Cross-border tax structuring for real estate in Poland has been significantly constrained since the introduction of the real estate company (spółka nieruchomościowa) rules. Under Polish corporate income tax law, a company whose assets consist of more than 50% real property located in Poland, and whose real property value exceeds PLN 10m, is classified as a real estate company. Gains on the sale of shares in such a company are taxable in Poland, regardless of where the seller is resident. This rule effectively neutralises many offshore holding structures that were used before 2021.
For buyers considering the French or Romanian market alongside Poland, the structural considerations differ significantly. Our guide on buying property in Poland as a French national addresses permit requirements and bilateral treaty interaction in detail. Similarly, investors from south-eastern Europe may find our guide on buying property in Poland as a Romanian national a useful starting point for structuring the acquisition vehicle.

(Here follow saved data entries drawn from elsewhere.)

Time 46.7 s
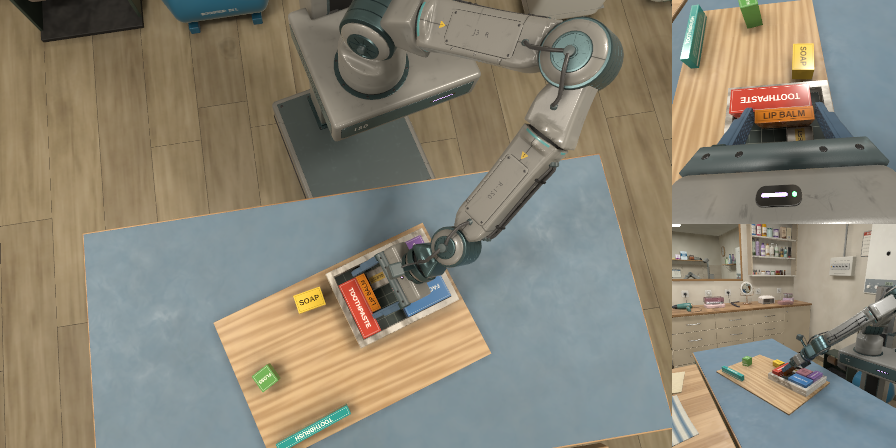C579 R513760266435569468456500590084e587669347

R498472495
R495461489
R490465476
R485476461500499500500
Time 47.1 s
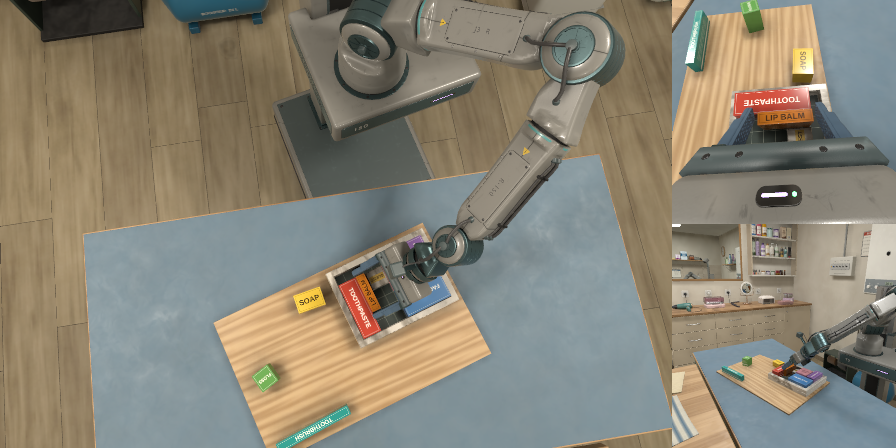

Three business scenarios illustrate how structure choice varies by investor type. A German logistics fund acquiring a single warehouse will typically use a share deal to preserve VAT recovery on the original construction. A French family office buying a Warsaw apartment portfolio will usually prefer an asset deal to avoid inheriting SPV liabilities. An IT company from outside the EEA acquiring an office building for its own use will need to factor in the permit timeline and may find a forward purchase structure more practical while the permit is pending.
Board liability is a further concern in share deals involving Polish SPVs. Where the target company has outstanding tax arrears, the acquirer's nominee directors may face personal liability under Polish tax ordinance rules. Our analysis of board liability for tax arrears sets out the conditions under which personal liability arises and how to manage it through deal structuring.
Construction-related disputes are a separate risk category for forward purchases and development acquisitions. FIDIC disputes – particularly claims under the Red Book for cost overruns and delay – are common in Polish development projects. Buyers acquiring assets under construction should ensure that the FIDIC contract administrator's role is clearly defined and that any existing claims are disclosed and quantified before signing.
For a tailored strategy on structuring your Polish real estate acquisition, reach out to info@kordeckipartners.com. Our team will assess your specific situation, identify the irreversible risks before any binding commitment is made, and map the optimal structure for your investment.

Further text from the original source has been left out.